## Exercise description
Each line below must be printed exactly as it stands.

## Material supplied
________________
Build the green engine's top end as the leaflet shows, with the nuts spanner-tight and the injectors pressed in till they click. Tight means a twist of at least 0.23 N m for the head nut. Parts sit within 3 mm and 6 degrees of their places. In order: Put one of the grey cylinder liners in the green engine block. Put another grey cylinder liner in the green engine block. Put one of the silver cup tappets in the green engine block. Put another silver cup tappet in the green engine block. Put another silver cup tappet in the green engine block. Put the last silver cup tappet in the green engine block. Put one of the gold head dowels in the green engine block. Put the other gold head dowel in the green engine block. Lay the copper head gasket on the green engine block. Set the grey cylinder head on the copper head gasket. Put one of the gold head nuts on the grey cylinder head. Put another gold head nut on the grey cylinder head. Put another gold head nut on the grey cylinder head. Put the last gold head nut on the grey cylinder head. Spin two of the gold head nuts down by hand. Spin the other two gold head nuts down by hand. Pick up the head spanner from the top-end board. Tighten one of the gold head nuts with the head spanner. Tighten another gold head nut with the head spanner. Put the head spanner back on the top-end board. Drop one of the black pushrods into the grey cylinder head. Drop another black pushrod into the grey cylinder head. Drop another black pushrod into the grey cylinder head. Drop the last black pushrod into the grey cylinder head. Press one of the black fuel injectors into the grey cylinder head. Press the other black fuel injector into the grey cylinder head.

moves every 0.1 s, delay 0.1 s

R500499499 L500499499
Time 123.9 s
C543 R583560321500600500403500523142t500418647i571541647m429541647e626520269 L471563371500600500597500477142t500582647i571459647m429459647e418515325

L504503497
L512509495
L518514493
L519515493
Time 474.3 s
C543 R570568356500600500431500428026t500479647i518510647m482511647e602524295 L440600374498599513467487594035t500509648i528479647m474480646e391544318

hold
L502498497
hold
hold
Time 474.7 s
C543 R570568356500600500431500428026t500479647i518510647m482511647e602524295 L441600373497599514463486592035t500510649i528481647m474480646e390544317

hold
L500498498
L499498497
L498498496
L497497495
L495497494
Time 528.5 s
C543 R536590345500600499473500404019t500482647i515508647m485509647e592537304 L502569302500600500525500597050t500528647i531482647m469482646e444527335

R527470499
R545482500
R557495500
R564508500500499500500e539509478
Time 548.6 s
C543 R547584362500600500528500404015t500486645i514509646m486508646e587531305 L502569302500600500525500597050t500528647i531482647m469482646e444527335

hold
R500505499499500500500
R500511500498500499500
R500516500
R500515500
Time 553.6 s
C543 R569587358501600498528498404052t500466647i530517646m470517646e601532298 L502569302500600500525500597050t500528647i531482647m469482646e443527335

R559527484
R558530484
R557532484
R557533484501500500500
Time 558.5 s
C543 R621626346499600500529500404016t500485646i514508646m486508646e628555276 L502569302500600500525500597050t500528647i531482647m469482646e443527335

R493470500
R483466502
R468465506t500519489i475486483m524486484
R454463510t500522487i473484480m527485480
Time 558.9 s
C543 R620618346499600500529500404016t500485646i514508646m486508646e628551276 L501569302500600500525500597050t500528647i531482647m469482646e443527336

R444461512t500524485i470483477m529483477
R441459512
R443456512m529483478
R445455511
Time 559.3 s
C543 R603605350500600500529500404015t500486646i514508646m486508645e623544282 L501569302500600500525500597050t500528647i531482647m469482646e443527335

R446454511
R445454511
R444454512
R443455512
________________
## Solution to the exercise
Build the green engine's top end as the leaflet shows, with the nuts spanner-tight and the injectors pressed in till they click. Tight means a twist of at least 0.23 N m for the head nut. Parts sit within 3 mm and 6 degrees of their places. In order: Put one of the grey cylinder liners in the green engine block. Put another grey cylinder liner in the green engine block. Put one of the silver cup tappets in the green engine block. Put another silver cup tappet in the green engine block. Put another silver cup tappet in the green engine block. Put the last silver cup tappet in the green engine block. Put one of the gold head dowels in the green engine block. Put the other gold head dowel in the green engine block. Lay the copper head gasket on the green engine block. Set the grey cylinder head on the copper head gasket. Put one of the gold head nuts on the grey cylinder head. Put another gold head nut on the grey cylinder head. Put another gold head nut on the grey cylinder head. Put the last gold head nut on the grey cylinder head. Spin two of the gold head nuts down by hand. Spin the other two gold head nuts down by hand. Pick up the head spanner from the top-end board. Tighten one of the gold head nuts with the head spanner. Tighten another gold head nut with the head spanner. Put the head spanner back on the top-end board. Drop one of the black pushrods into the grey cylinder head. Drop another black pushrod into the grey cylinder head. Drop another black pushrod into the grey cylinder head. Drop the last black pushrod into the grey cylinder head. Press one of the black fuel injectors into the grey cylinder head. Press the other black fuel injector into the grey cylinder head.

moves every 0.1 s, delay 0.1 s

R500499499 L500499499
Time 123.9 s
C543 R583560321500600500403500523142t500418647i571541647m429541647e626520269 L471563371500600500597500477142t500582647i571459647m429459647e418515325

L504503497
L512509495
L518514493
L519515493
Time 474.3 s
C543 R570568356500600500431500428026t500479647i518510647m482511647e602524295 L440600374498599513467487594035t500509648i528479647m474480646e391544318

hold
L502498497
hold
hold
Time 474.7 s
C543 R570568356500600500431500428026t500479647i518510647m482511647e602524295 L441600373497599514463486592035t500510649i528481647m474480646e390544317

hold
L500498498
L499498497
L498498496
L497497495
L495497494
Time 528.5 s
C543 R536590345500600499473500404019t500482647i515508647m485509647e592537304 L502569302500600500525500597050t500528647i531482647m469482646e444527335

R527470499
R545482500
R557495500
R564508500500499500500e539509478
Time 548.6 s
C543 R547584362500600500528500404015t500486645i514509646m486508646e587531305 L502569302500600500525500597050t500528647i531482647m469482646e444527335

hold
R500505499499500500500
R500511500498500499500
R500516500
R500515500
Time 553.6 s
C543 R569587358501600498528498404052t500466647i530517646m470517646e601532298 L502569302500600500525500597050t500528647i531482647m469482646e443527335

R559527484
R558530484
R557532484
R557533484501500500500
Time 558.5 s
C543 R621626346499600500529500404016t500485646i514508646m486508646e628555276 L502569302500600500525500597050t500528647i531482647m469482646e443527335

R493470500
R483466502
R468465506t500519489i475486483m524486484
R454463510t500522487i473484480m527485480
Time 558.9 s
C543 R620618346499600500529500404016t500485646i514508646m486508646e628551276 L501569302500600500525500597050t500528647i531482647m469482646e443527336

R444461512t500524485i470483477m529483477
R441459512
R443456512m529483478
R445455511
Time 559.3 s
C543 R603605350500600500529500404015t500486646i514508646m486508645e623544282 L501569302500600500525500597050t500528647i531482647m469482646e443527335

R446454511
R445454511
R444454512
R443455512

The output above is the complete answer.